Toutes les « paix » sont ou ont été créées ou imposées par une guerre qui a eu des « gagnants » et des « perdants »

“[…] pour trancher le différend qui a surgi au sujet du critère, nous devons avoir un critère accepté par lequel juger le différend; et pour faire accepter un critère, nous devons d'abord trancher le différend sur le critère. Et lorsque l'argument se réduit ainsi à un raisonnement circulaire, trouver un critère devient impraticable » (Sextus Empiricus, Hypotypose pyrrhonique).

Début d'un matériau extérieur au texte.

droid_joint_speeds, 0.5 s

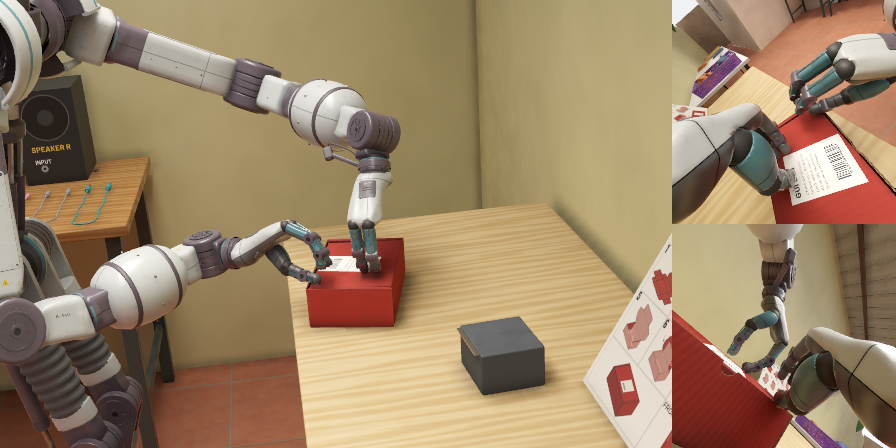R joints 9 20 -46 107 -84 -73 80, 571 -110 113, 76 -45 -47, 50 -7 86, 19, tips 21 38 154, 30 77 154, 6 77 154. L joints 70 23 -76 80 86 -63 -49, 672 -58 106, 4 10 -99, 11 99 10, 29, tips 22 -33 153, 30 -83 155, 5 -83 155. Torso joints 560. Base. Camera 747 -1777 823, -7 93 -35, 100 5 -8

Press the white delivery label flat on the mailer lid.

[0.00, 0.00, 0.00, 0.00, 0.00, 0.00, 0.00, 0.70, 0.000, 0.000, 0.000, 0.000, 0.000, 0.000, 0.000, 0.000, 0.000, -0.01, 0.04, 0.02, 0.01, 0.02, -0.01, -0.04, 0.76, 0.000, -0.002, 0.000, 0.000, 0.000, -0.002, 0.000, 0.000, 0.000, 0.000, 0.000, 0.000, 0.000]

La véritable avalanche des guerres américaines du XXIe siècle a enterré le rêve d'un « ordre libéral-cosmopolite » et a laissé la « gauche humanitaire » de l'après-guerre froide sans sa boussole utopique de la « paix perpétuelle des droits de l'homme ». Plus que cela, cette véritable « guerre sans fin » a ramené le débat classique sur l'existence de guerres qui seraient « justes » ou « légitimes », et d'autres guerres qui seraient « injustes » ou « illégitimes ». Un débat sur les « critères de distinction » qui a fini par impliquer les penseurs et les militants de la gauche, qui a perdu ses principales références internationales après la fin du « monde binaire » de la guerre froide, comme en témoigne la confusion de la gauche face à la Guerre en Ukraine, à l'intérieur et à l'extérieur de l'Europe.

La guerre tue et détruit, et est condamnée par la majorité des peuples, des intellectuels et des États du monde entier. Mais dans le monde concret des conflits réels, les choses ne se passent jamais exactement comme dans le monde de la théorie et de la rhétorique, et même les plus fervents pacifistes ou humanistes considèrent que certaines guerres sont légitimes et même nécessaires. Comme dans le cas du philosophe allemand des Lumières et pacifiste, Immanuel Kant (1724-1804), qui défendait pourtant la nécessité des guerres comme « un moyen indispensable pour faire avancer la culture », convaincu que ce n'est que lorsque « la culture aura atteint son plein développement qu'elle serait possible d'avoir une paix perpétuelle bénéfique pour tous ».

On oublie parfois que, pendant la plus grande partie de l'histoire, la guerre a été considérée comme un moyen et un but vertueux de valorisation des peuples et des civilisations, et la seule manière authentique de sélectionner les « grands hommes », les « vainqueurs » et les « héros ». » prédestinés à diriger et gouverner leurs peuples. Même à l'apogée de la philosophie et de la démocratie grecques, qui admiraient la paix comme un objectif humain à long terme, elle a continué à glorifier ses guerriers et à louer ses généraux victorieux à la guerre, comme cela s'est produit tout au long de l'histoire de l'Empire romain. Seule la philosophie stoïcienne a rompu avec cette tradition, en particulier le stoïcisme romain.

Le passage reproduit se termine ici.